バカ野郎!お前の考えを聞きたいんだ
日本のコンサル業界を切り拓いたレジェンド・大前研一氏から直伝で学んだ「探究」の原点
こんにちは、炭谷俊樹(すみ)です。
ポッドキャスト『火がついた日』の最新エピソード、第16回を配信しました。
今回は、私自身の人生に最も大きな影響を与えた恩師であり、日本の経営コンサルティング業界を切り開いたレジェンド・大前研一さん(現・ビジネスブレークスルー大学学長)とのエピソードについてお話ししています。

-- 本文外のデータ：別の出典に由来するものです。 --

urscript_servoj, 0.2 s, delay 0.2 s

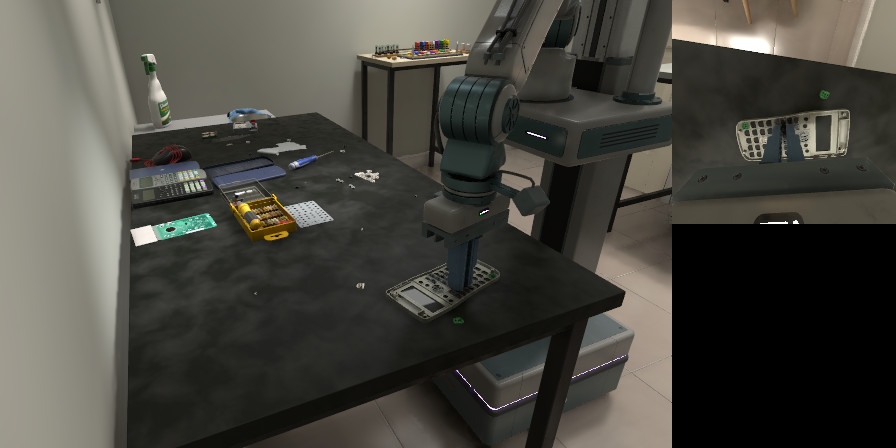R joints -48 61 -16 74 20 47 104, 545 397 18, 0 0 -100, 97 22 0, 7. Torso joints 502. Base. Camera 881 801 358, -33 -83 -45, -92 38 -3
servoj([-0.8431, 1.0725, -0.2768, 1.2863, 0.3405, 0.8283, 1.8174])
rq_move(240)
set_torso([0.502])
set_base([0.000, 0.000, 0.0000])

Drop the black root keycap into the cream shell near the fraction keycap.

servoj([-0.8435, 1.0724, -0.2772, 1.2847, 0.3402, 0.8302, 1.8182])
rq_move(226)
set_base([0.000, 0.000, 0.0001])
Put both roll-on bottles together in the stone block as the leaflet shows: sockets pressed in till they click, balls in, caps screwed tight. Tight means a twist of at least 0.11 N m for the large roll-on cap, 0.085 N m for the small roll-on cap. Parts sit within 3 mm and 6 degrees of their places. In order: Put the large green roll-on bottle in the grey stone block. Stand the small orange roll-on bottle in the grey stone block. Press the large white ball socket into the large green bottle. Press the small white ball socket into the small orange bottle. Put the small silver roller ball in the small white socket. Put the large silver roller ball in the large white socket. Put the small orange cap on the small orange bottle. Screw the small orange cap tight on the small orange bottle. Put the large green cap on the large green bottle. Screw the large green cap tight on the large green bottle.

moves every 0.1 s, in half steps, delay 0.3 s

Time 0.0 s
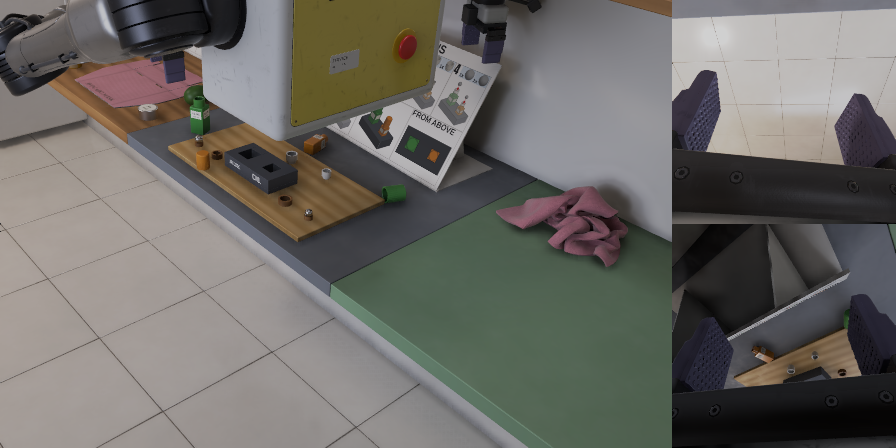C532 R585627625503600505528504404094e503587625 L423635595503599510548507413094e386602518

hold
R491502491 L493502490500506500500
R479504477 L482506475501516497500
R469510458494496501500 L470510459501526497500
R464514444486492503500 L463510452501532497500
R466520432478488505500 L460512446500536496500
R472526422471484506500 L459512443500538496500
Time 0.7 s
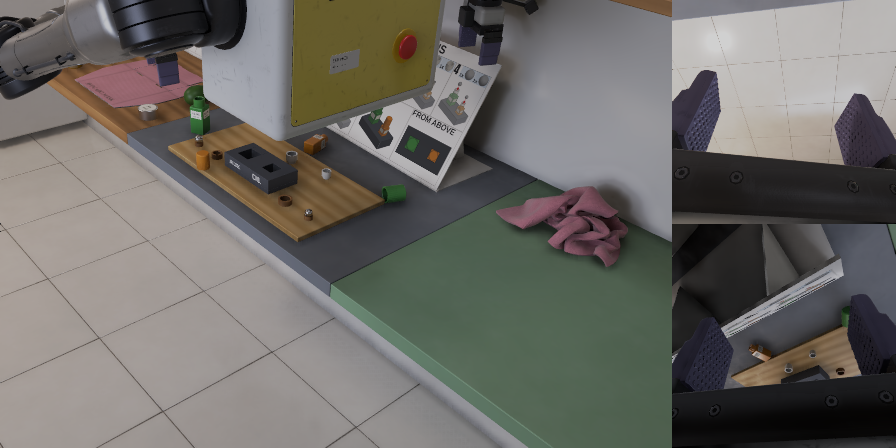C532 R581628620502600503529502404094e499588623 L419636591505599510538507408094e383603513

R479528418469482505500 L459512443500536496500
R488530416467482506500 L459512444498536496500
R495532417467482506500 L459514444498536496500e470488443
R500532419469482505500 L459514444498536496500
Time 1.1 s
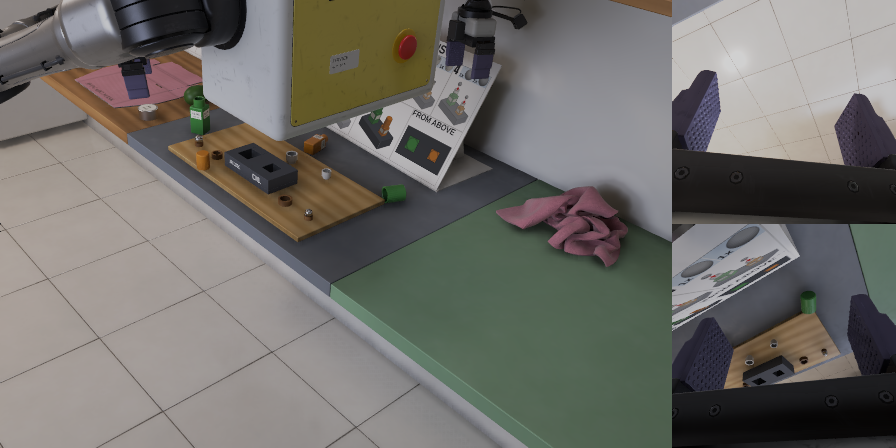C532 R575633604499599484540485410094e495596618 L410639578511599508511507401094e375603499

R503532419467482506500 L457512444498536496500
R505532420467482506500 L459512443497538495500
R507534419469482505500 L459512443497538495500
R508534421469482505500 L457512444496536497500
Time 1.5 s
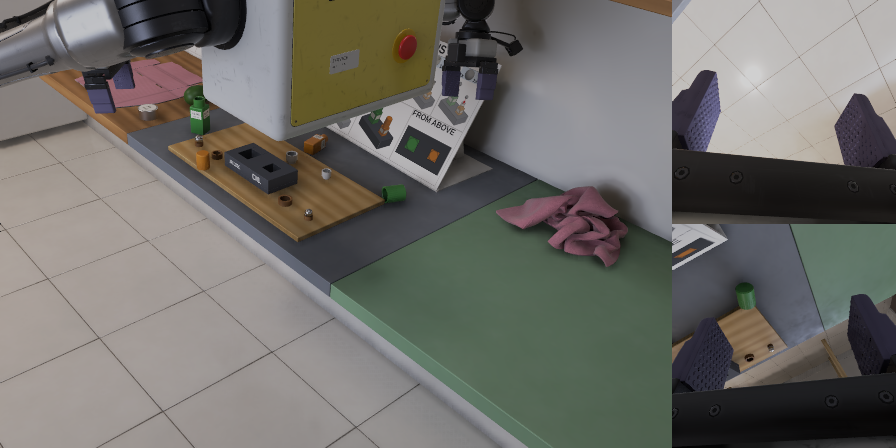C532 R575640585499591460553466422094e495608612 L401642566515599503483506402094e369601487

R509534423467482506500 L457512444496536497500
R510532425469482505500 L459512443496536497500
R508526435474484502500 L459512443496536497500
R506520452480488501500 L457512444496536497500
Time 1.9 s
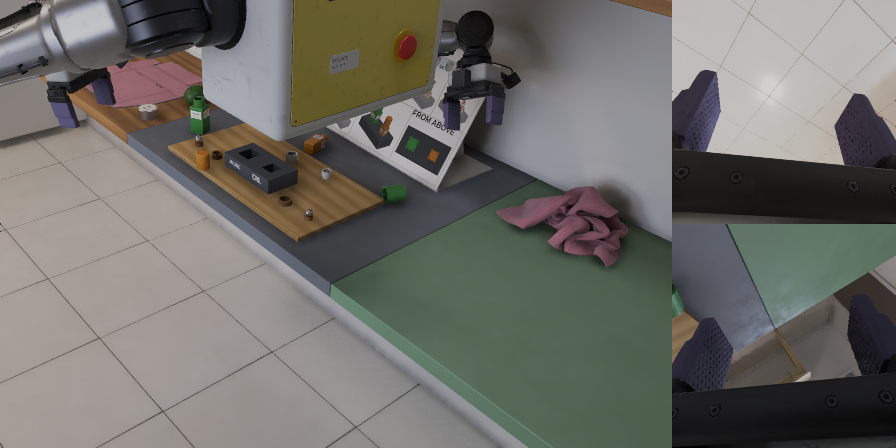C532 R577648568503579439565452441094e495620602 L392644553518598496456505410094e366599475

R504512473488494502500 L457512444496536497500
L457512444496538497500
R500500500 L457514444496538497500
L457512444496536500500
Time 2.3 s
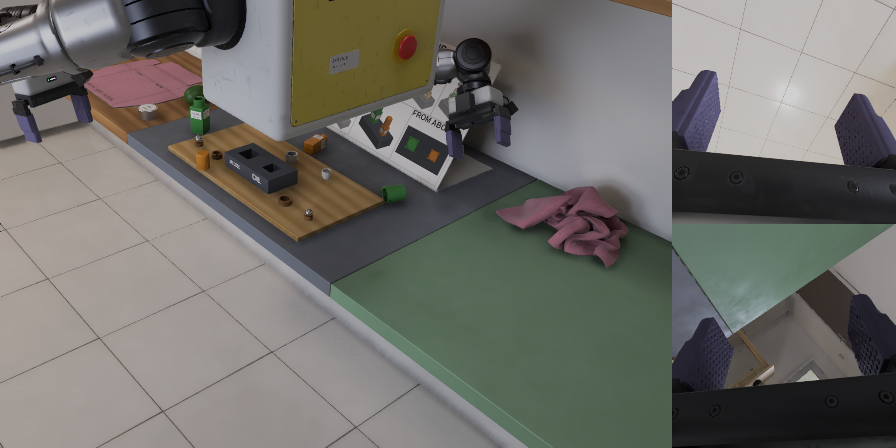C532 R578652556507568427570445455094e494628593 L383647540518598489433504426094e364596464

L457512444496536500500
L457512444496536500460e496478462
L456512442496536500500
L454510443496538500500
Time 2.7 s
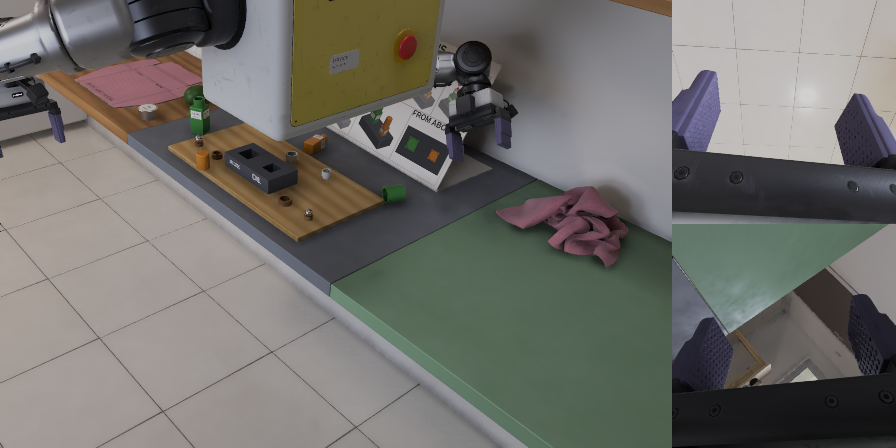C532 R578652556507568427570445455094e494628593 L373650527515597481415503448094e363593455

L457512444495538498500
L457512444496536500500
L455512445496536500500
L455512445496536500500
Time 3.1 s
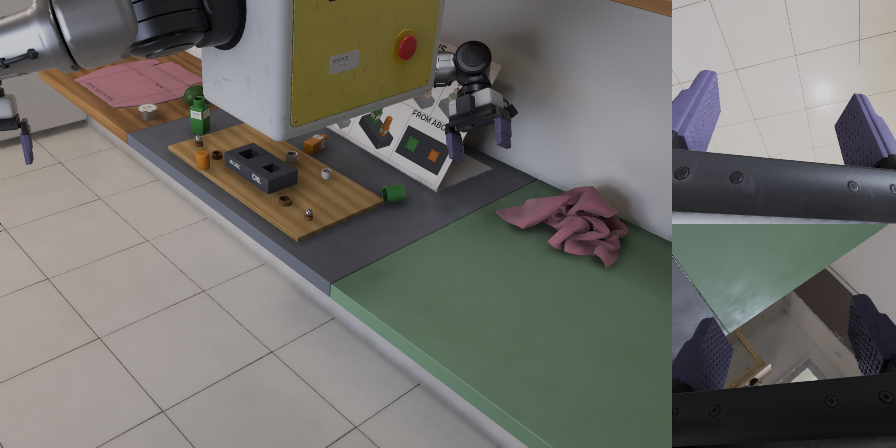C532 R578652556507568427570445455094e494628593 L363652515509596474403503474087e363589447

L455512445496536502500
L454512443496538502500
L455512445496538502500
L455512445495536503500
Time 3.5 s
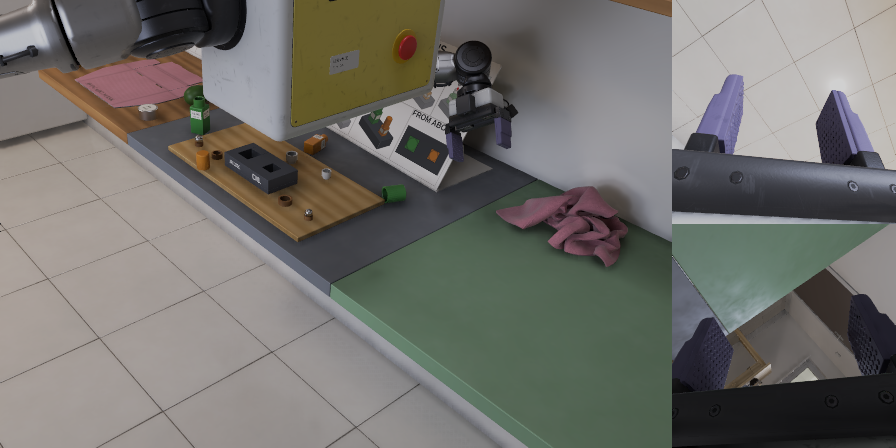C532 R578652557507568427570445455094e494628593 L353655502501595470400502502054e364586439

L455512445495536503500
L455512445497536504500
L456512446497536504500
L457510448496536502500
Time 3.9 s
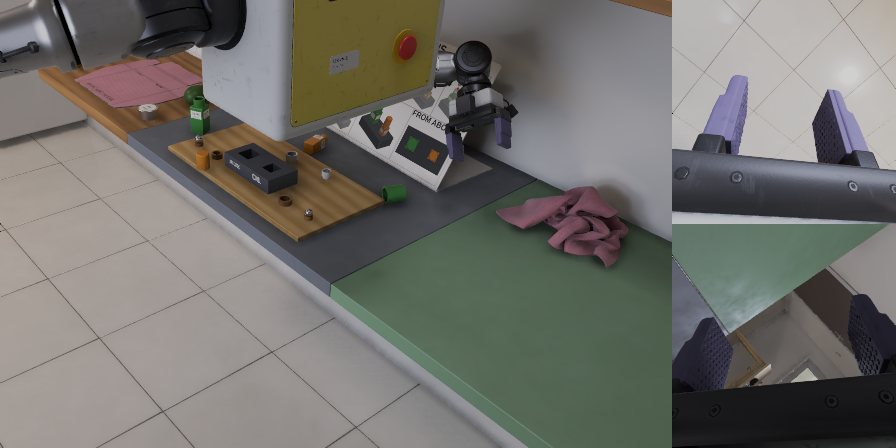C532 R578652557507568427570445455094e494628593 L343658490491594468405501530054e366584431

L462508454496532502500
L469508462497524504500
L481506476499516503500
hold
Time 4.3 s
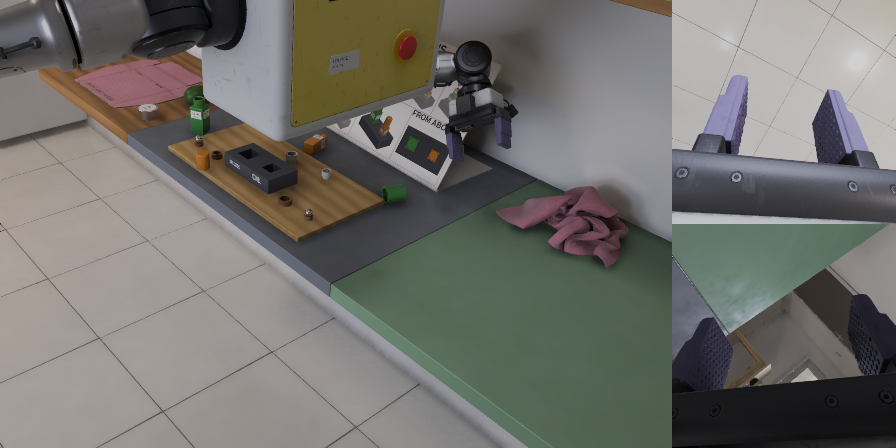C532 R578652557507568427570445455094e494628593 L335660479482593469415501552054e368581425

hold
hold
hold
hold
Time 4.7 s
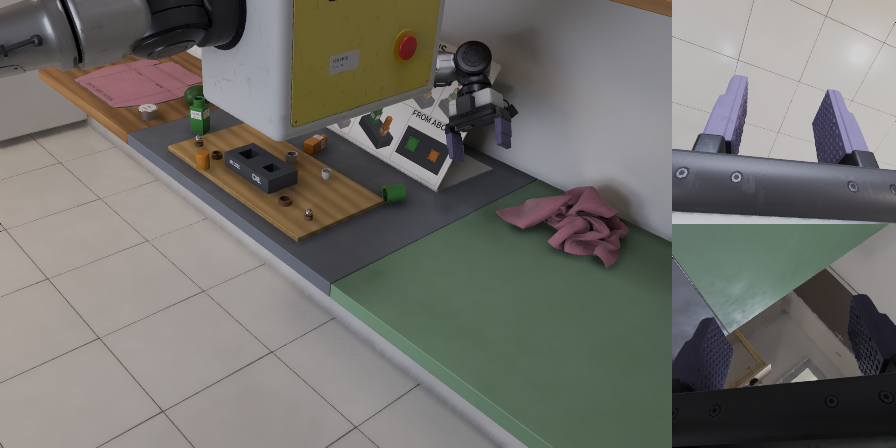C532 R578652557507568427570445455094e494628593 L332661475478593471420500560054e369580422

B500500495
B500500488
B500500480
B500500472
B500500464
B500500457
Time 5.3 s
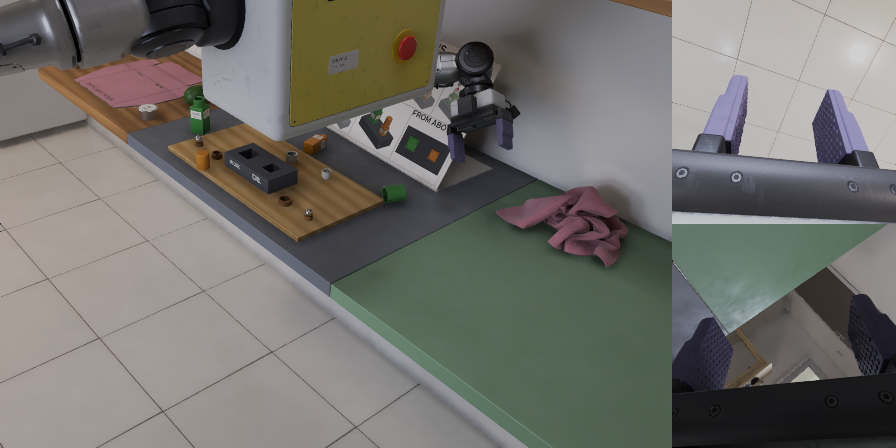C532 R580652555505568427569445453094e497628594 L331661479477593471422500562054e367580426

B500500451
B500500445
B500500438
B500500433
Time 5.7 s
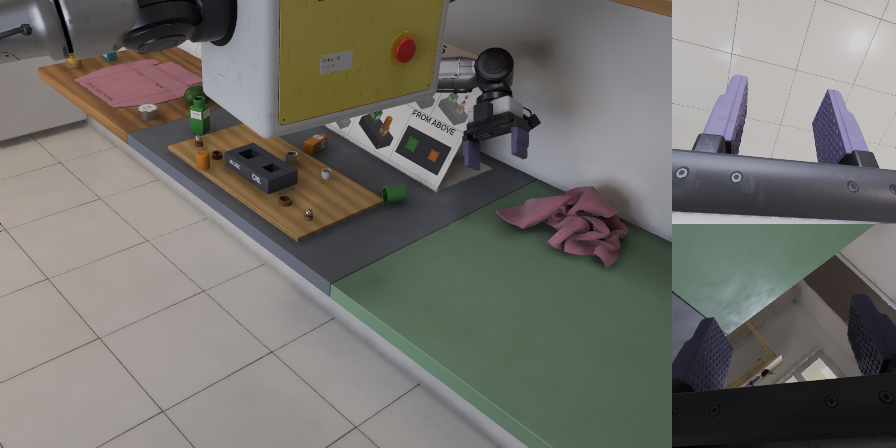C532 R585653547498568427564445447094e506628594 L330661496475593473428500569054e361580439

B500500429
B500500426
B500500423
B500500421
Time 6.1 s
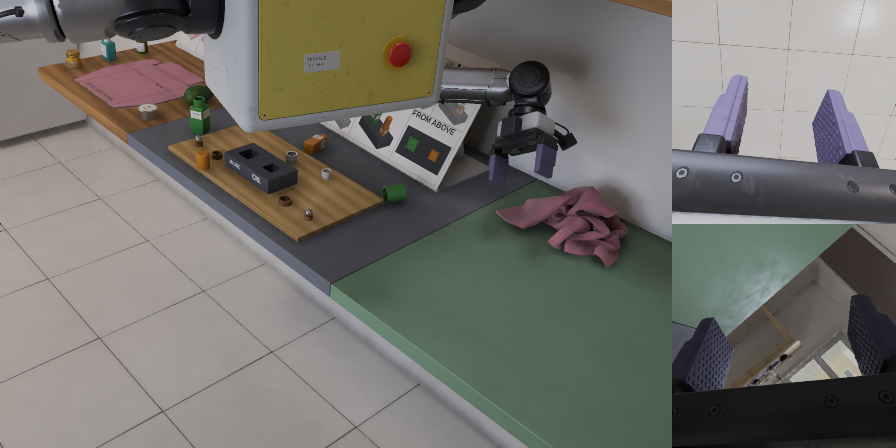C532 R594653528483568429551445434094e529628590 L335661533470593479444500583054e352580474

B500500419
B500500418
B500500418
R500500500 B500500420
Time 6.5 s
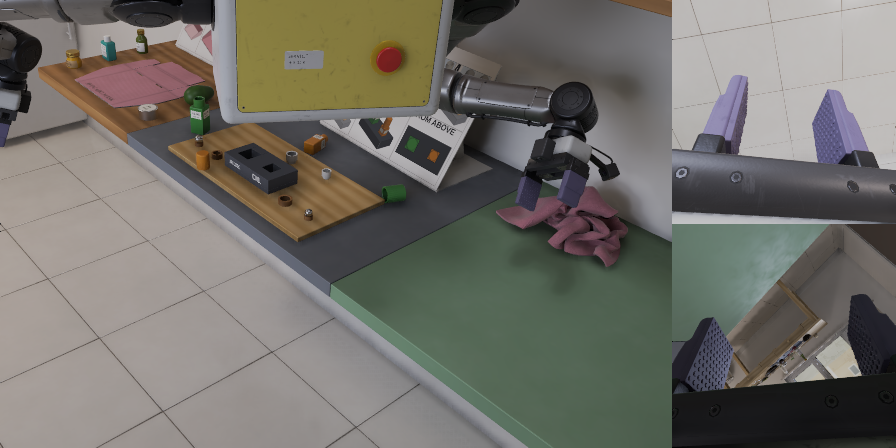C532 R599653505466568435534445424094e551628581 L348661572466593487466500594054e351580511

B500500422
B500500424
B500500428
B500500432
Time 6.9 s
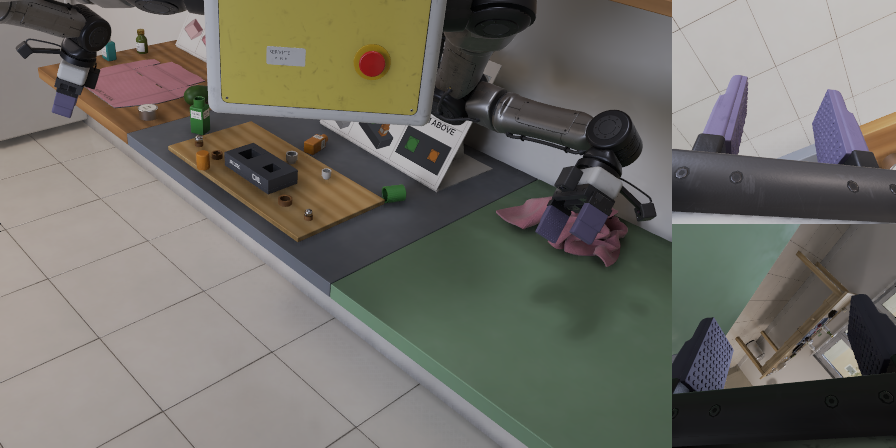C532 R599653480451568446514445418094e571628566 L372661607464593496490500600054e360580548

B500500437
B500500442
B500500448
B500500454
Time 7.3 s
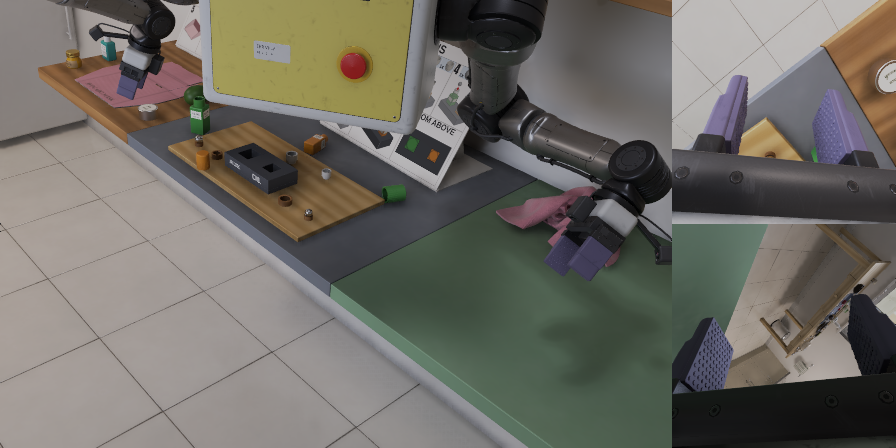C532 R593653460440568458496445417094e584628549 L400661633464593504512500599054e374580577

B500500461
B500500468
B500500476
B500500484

◆ 「うちに来いよ」の一言で変わった運命 私はもともと物理学者を目指していましたが、大学院時代に自分の実力不足を痛感し、留学にも失敗。夢に挫折し、路頭に迷っていました。 そんな時、様々な業界を見てみようと潜り込んだのが、当時日本では全く無名だった「マッキンゼー・アンド・カンパニー」というコンサルティング会社でのアルバイトでした。 そこで、当時日本支社長だった大前さんとランチをご一緒する機会があり、進路の悩みを打ち明けたところ「だったら、うちに来いよ」と声をかけていただいたのです。その一言が、私の運命を大きく変えることになりました。
◆ 毎週の「KOミーティング」 入社後、最初のプロジェクトでいきなり大前さんが直属の上司となり、毎週ミーティングを行いました。大前さんのイニシャル(Kenichi Ohmae)をとって「KOミーティング」と呼んでいましたが、文字通り毎回「KO(ノックアウト)」される日々でした。
大前さんが怒るのは、私たちが「自分で考えていない時」です。新聞に書いてあるような世間の常識をそのまま資料にして持っていくと、「バカ野郎!」と一喝される。 「俺はな、世の中で言われているようなことを聞きたいんじゃない。お前の考えを聞きたいんだ。人の言うことなんか信じるな、自分で考えろ!」
経営について何も知らなかった20代の若手の時から徹底的に叩き込まれました。
◆ いざという時は「俺がやる」という親分肌 しかし、ただ厳しいだけではありません。「バカ野郎!」と怒った後には、30分近くにわたって「俺はこう思う、ここはこう分析すればいいんだ」と、あふれるようなアイデアと仮説で丁寧にフィードバックをくれました。 また、私がプロジェクトでクライアントと意見が対立し、どうにもならなくなって「助けてください」と泣きついた時は、「わかった、まかせろ」と自ら前に出て、あっという間に問題を解決してくれました。一番大変な時に逃げず、矢面に立って守ってくれる。本当に信頼できる「親分」の背中をそこで見ました。
◆ 大前さんから学んだ「探究的な生き方」 世間の正解を疑い、自分で仮説を立て、検証し、バージョンアップしていく。 大前さんから直伝で叩き込まれたこの考え方は、私がその後教育の世界に入り、「探究」という学びを実践していく上での確固たる原点になっています。
AIが瞬時に「一般的な正解」を出してくれるこれからの時代。世間の声に流されず、「自分が主語で考える力」がますます重要になります。 時代を切り開いてきたレジェンドの熱量と、私の人生を変えたエピソードを語りました。